In the 2000s, he explored the links between competition, institutions, and growth, notably the inverted-U relationship between competition intensity and innovation.

AOC Media has criticized Aghion for techno-optimism, an attachment to GDP growth as the headline indicator, and a limited understanding of the contemporary multi-factor environmental crisis.

=== Aghion–Howitt (1992) and the paradox of creative destruction ===
According to Ufuk Akcigit, the framework developed by Philippe Aghion and Peter Howitt in their 1992 article revolutionized the analysis of endogenous economic growth dynamics by enabling back-and-forth between theory and firm-level data, which explains the model’s prominence in the economic literature.

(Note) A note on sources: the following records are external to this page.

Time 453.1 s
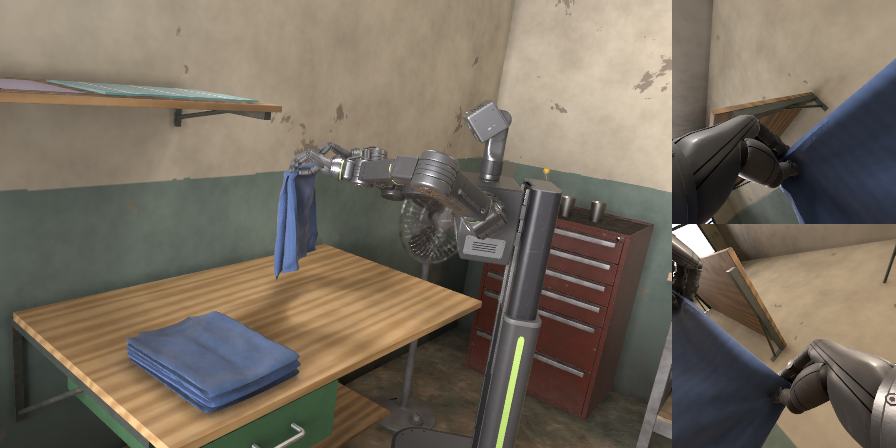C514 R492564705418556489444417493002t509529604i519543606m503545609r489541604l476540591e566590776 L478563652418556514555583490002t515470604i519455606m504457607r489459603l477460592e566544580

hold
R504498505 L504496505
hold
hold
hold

Their approach is characterized by the introduction of the Schumpeterian mechanism of “creative destruction,” whereby innovations render old technologies obsolete (the “business-stealing” effect) and govern firm entry and exit. Innovation effort is a response to firms’ pursuit of rents. These rents act as a carrot and creative destruction as a stick; however, when rents become too large, they allow dominant firms to erect barriers to entry. At the same time, the motivation to innovate fades, and growth can slow when the stick is gone and the carrot already secured. It is notably the incorporation of firm heterogeneity that marks the originality of this paradox, allowing the study of growth dynamics depending on whether firms are small or large, incumbents or entrants, at the technological frontier or in an imitator position.

=== The "Middle-Income Trap" ===

Philippe Aghion has also contributed to the analysis of the "middle-income trap," referring to the difficulty some emerging economies face in crossing the threshold to advanced-economy status. In his view, growth driven by capital accumulation and technological imitation first enables rapid catch-up but reaches its limits as countries approach the technological frontier.

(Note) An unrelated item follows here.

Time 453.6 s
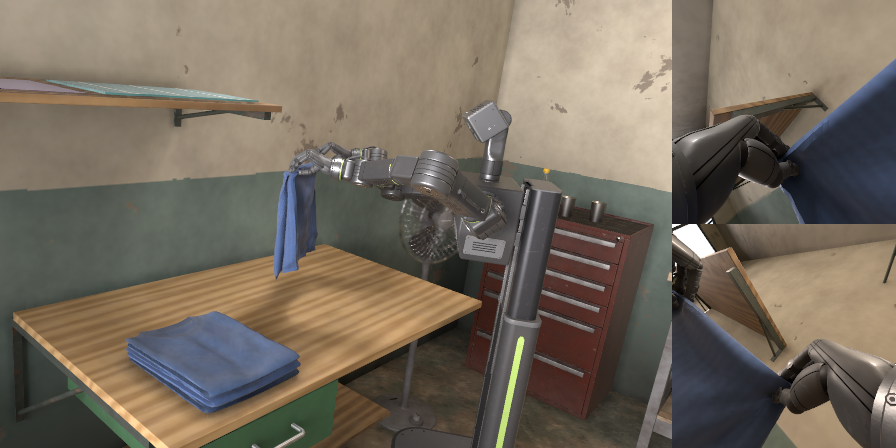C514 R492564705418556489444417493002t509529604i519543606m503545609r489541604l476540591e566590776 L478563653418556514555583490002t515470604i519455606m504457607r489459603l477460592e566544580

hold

== Aghion Report (2010) ==
Philippe Aghion led a working group of ten international experts whose work initially focused on an international comparison of university autonomy, and then on the implementation of campuses of academic excellence (Initiative d'excellence). A two-part report was submitted in January 2010 to the Minister of Higher Education Valérie Pécresse.

This report recommended establishing "balanced governance" in universities. Drawing on the examples of Harvard, MIT, Oxford, or Cambridge, it acknowledged that there is no single governance model.

It proposed the creation of two governing bodies at the head of universities. The first, the board of directors, would be composed mostly of external members, who would appoint a president with extensive powers. The second would be embodied in an "academic senate", a genuine forum for scientific and pedagogical proposals.

== Political views ==
As a student in France, he was a communist sympathizer.

During the 2012 French presidential election, he signed the appeal of economists supporting candidate François Hollande because of "the relevance of the proposed options, in particular with regard to the recovery of growth and employment". In 2017, he expressed his support for Emmanuel Macron.

== Honours and awards ==
=== Honours ===
- Knight of the Legion of Honour (2012)
- Officer of the Ordre national du Mérite (2018)

=== Awards ===
In 2019, Aghion and Peter Howitt received the BBVA Foundation Frontiers of Knowledge Award in Economics. He and Howitt were also awarded half of the Nobel Memorial Prize in Economic Sciences in 2025 "for the theory of sustained growth through creative destruction", the other half going to Joel Mokyr.

==Books==
- Aghion, Philippe; Antonin, Celine; Bunel, Simon (2021): The Power of Creative Destruction: Economic Upheaval and the Wealth of Nations. Harvard University Press. ISBN 978-0-674-97116-5.
- Aghion, Philippe; Howitt, Peter (2009); The Economics of Growth. MIT Press. ISBN 978-0-262-01263-8
- Aghion, Philippe; Griffith, Rachel (2006). Competition and Growth. MIT Press. ISBN 978-0-262-01218-8
- Aghion, Philippe; Durlauf, Steven N. (2005). Handbook of economic growth. 1A. Amsterdam: Elsevier. ISBN 978-0-444-52041-8.
- Aghion, Philippe; Durlauf, Steven N. (2005). Handbook of economic growth. 1B. Amsterdam: Elsevier. ISBN 978-0-444-52043-2.
- Aghion, Philippe; Howitt, Peter (1998). Endogenous growth theory. Cambridge, Massachusetts: MIT Press. ISBN 978-0-262-01166-2.